The TSSG recently demonstrated at eWeek 2004 in Dublin. This demonstration was based on the concept of a Home of the Future. The idea was to build a demonstration from off-the-shelf components available today on the marketplace, and sow how the use of software protocols and middleware can integrate these into a seemless whole. Thus the whole house that was built (made up a kitchen, sitting room, and a dining room and networked devoces in these areas: X10 for lights, and so on coupled with some Inetrnet enabled devices) could be controlled either from local devices (using WiFi) or via mobile phones (potentially anywhere in the world using GPRS). Full details of this demonstration are available at the TSSG O2 Home of the Future website.

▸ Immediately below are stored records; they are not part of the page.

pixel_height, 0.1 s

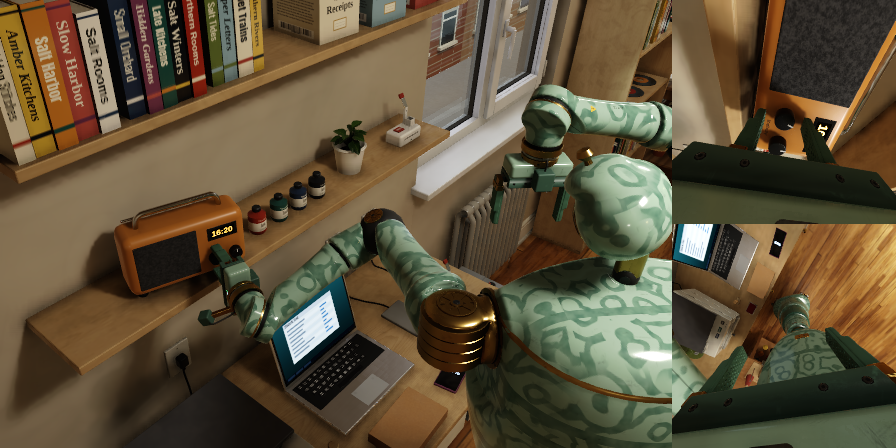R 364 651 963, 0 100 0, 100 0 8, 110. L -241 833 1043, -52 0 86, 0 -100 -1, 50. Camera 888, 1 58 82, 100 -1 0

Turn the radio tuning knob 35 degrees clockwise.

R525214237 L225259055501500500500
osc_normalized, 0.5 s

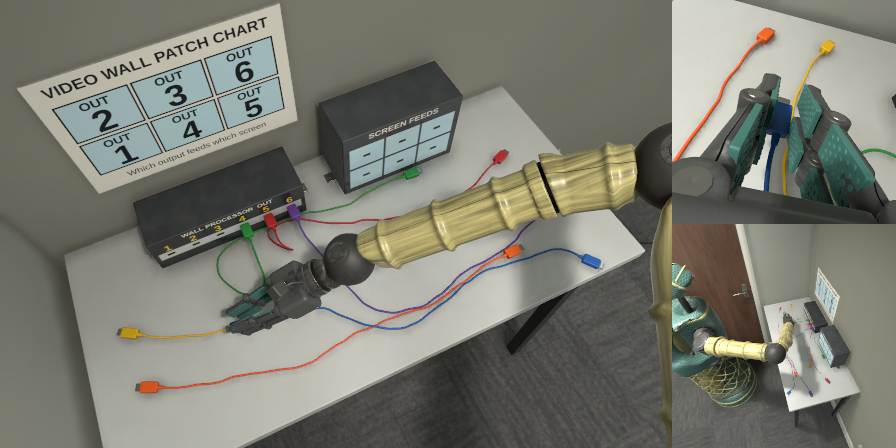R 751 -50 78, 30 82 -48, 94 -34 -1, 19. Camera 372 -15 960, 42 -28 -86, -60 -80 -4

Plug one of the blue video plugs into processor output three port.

This whole concept is merely the front end of the focus of the TSSG research which is on the converged network software that enables these types of services and manages the network. Here a key theme is the development of models of the lower layers so that higher layer functionality can be independent of the actual physical network used to deliver the services, as far as possible. A key requirement is to enable self-managed self-configuring devices and networks, and the current buzz word for this is the "autonomic network".
Last Sunday 23rd May 2004 I went with Mick O'Meara and others to the Saltee Islands from Kilmore Quay in Co. Wexford. Mick has recently setup a local Sea Kayaking business in Co. Waterford: http://www.seapaddling.com/ offering trips and certification for groups of all abilities. His website is a good place for links to weather information as well as for booking trips with him. As we had not travelled as far out the Saltees (4 miles offshore) before, I was happy to go in a guided group with Mick; he is an excellent instructor and guide. The trip was great fun, the good weather helped. The abundance of wildlife, in particular nesting seabirds such as the Gannet colony of nesting birds, a joy to behold. I recommend this trip to anyone with basic Seakayak skills, but I'd warn people that the tides can be tricky around here, so be sure to consult with local experts or other resources ton plan the trip properly.
We landed for lunch on the Greater Saltee island which is owned by Michael the First (who as decarled the island as an independent territory). You can just make out a party of divers swimming in for their lunch break, as well as our Kayaks lined up on the small beach.
I do a lot of travel, and try and get good value using cheap European airlines.
Sometimes they offer cheap one-way fares to lesser used airports near major European cities. This is just a reminder to myself of the best options.
Two recent issues of The Linux Jornal (March, April 2004) had excellent articles by Mick Bauer on the BalaBit IT Zorp Firewall as an application proxy.
Al though the Leopard Project is primarily aimed at providing a baseline structure for the easy development of eGovernment open source projects, by combining in one integrated fashion, in a method that works with a variety of Linux distributions, all the components of a basic LAMP system (Linux, Apache/SSL, MySQL/PostgreSQL, Perl/Python/PHP) this project may simplify the basic setup of many types of system relying on this core architecture.
To go with my recent post on Perl testing, here's the BBC's Perl Programming Style Guide: Appendix A. Perl Coding Standards It is a lighweight guide (doesn't impose variable naming schemes and such like) but useful nevertheless. Interestingly doesn't mention taint checking for CGI code that I would have thought would be a must. Nevertheless a good starting point (and it is a draft version v0.14). Thanks to the Dublin Perl Mongers' list for alerting me to this one.
XML.com articles on News Standards: XML.com: News Standards: A Rising Tide of Commoditization [May. 05, 2004]
This is a useful article on implementing testing in Perl perl.com: Building Testing Libraries [May. 07, 2004]
This is an on-line example of how to do an ASP application using VBScript: ASP American Football Pool. I'm linking it here as a reminder as it is a simple easily understood example that would be good for teaching 2nd/3rd year degree students how to do sensible design for an ASP-based project.
Kendall Grant Clark has published an interesting series of articles on the O'Reilly XML portal around the issue of creating a personal electronic catalogue of your home library. He's nicknamed the project LCC@Home as LCC is the cataloguing system of the Library of Congress in the USA.
My first significant computer project as a child was to try and catalogue my books at home (on a Sinclair ZX81 and later a Sinclair Spectrum). The database (in-memory BASIC data structures) and sorting worked (bubble sort), but the limited memory made the system pretty useless (I hadn't heard of merge-sort and how to manage large off-line storage with small memory at the time).
It is interesting to see that we're eventually reaching the time when it is possible to use on-line directories of data (such as the Library of Congress and the various music and movie/film databases) to produce high quality catalogues of home material.
The monthly web server survey from Netcraft for May 2004 ahs found over 50 Million web sites Netcraft: May 2004 Web Server Survey Finds 50 Million Sites.
"The first Netcraft survey in August 1995 found 18,957 hosts. Previous milestones in the survey were reached in April 1997 (1 million sites), February 2000 (10 million), September 2000 (20 million) and July 2001 (30 million)."